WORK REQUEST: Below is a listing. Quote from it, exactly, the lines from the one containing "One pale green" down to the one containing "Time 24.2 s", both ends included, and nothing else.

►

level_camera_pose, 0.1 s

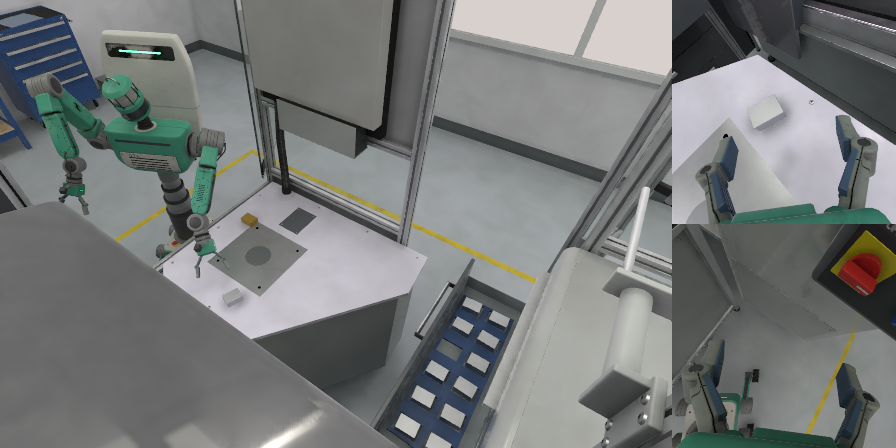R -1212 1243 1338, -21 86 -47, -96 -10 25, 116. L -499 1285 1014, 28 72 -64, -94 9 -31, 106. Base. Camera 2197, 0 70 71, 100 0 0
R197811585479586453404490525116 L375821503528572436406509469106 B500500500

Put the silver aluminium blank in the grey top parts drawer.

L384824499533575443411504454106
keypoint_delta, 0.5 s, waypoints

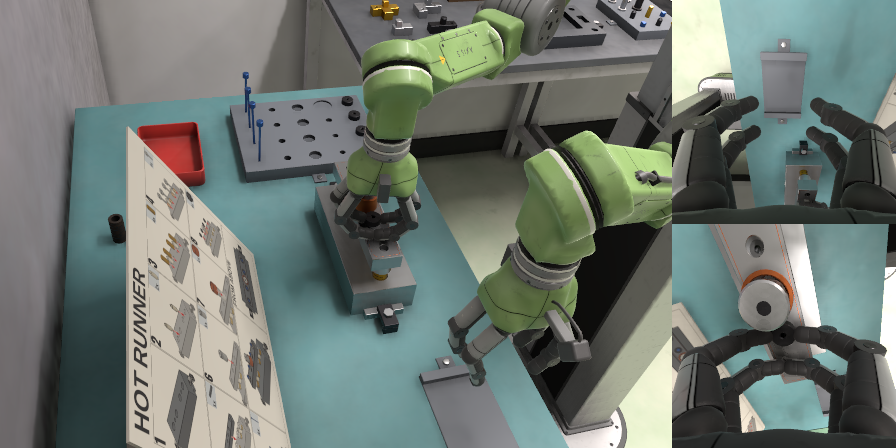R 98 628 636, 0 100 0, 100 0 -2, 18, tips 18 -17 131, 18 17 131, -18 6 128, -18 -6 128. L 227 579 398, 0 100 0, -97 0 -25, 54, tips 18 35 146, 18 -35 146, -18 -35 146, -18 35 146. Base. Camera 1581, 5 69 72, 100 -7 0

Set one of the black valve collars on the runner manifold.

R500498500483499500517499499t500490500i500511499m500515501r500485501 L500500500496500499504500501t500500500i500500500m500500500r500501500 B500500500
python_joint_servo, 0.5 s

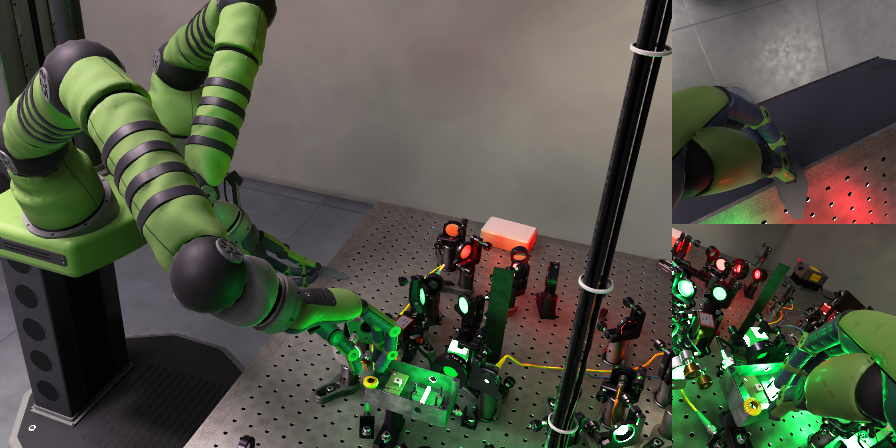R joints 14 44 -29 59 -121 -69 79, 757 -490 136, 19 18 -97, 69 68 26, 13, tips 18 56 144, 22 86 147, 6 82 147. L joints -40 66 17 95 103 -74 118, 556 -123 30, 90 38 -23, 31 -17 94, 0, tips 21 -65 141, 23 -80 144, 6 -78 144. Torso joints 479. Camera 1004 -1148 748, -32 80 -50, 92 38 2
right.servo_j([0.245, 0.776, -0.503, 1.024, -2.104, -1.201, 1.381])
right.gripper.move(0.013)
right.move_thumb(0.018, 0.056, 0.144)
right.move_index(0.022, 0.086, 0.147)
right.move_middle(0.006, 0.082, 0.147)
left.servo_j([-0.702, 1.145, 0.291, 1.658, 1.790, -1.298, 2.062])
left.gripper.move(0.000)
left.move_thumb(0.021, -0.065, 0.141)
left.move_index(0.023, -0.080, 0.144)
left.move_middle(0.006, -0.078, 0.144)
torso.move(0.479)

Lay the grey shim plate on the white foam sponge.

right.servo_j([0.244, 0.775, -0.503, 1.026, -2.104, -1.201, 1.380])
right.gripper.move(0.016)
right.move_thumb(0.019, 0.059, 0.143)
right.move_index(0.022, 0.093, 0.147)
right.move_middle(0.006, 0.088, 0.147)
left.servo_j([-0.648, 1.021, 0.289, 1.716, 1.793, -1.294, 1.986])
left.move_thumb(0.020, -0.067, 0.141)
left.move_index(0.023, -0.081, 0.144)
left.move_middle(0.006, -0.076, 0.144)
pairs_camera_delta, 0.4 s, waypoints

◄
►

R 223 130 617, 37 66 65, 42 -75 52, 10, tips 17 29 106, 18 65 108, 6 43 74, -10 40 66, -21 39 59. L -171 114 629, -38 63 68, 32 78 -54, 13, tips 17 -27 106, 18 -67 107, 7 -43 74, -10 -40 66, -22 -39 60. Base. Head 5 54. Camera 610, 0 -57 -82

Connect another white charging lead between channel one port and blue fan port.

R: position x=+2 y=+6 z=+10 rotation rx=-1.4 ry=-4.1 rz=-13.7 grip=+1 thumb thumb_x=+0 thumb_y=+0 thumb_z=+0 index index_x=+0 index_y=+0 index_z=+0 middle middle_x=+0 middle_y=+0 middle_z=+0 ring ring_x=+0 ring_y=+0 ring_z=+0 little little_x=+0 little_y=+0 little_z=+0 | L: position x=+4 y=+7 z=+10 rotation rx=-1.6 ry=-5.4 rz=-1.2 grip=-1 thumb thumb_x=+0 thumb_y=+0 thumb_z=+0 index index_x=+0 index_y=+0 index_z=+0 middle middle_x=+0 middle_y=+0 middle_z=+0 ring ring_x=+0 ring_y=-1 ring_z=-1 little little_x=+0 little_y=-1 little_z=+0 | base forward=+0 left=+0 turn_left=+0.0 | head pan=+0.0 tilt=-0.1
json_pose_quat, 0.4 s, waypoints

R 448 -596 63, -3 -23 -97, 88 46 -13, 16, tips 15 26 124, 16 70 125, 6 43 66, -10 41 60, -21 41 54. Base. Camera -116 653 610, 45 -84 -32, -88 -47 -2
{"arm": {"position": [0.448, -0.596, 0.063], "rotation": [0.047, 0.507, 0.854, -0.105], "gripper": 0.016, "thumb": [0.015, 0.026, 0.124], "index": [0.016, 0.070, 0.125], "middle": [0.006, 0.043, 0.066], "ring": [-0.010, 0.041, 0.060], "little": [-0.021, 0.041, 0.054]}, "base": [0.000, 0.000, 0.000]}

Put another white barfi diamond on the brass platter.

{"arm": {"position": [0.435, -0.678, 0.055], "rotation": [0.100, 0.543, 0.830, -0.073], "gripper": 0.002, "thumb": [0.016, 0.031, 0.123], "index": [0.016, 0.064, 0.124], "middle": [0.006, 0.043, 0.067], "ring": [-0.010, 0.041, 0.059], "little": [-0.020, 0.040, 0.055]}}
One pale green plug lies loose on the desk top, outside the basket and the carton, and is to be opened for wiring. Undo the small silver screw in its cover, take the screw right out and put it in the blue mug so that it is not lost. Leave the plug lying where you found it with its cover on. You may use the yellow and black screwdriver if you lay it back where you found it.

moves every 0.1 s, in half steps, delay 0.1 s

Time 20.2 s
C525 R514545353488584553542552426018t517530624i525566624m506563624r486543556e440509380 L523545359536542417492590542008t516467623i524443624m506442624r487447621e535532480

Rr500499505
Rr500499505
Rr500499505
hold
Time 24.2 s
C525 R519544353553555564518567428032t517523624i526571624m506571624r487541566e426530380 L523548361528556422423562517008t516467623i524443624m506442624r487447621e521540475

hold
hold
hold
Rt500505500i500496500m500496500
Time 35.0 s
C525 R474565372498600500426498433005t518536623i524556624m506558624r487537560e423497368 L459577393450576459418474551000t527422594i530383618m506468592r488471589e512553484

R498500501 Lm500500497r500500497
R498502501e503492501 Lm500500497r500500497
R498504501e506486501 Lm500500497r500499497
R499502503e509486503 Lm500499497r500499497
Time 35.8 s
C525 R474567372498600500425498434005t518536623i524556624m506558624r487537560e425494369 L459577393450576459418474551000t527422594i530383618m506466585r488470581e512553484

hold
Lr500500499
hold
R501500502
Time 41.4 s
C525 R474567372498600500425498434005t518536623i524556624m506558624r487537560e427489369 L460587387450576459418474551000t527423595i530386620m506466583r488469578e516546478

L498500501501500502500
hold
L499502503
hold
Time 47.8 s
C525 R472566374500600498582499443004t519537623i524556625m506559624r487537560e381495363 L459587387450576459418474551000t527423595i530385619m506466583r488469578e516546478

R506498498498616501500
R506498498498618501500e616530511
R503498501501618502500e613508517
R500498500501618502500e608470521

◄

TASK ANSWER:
One pale green plug lies loose on the desk top, outside the basket and the carton, and is to be opened for wiring. Undo the small silver screw in its cover, take the screw right out and put it in the blue mug so that it is not lost. Leave the plug lying where you found it with its cover on. You may use the yellow and black screwdriver if you lay it back where you found it.

moves every 0.1 s, in half steps, delay 0.1 s

Time 20.2 s
C525 R514545353488584553542552426018t517530624i525566624m506563624r486543556e440509380 L523545359536542417492590542008t516467623i524443624m506442624r487447621e535532480

Rr500499505
Rr500499505
Rr500499505
hold
Time 24.2 s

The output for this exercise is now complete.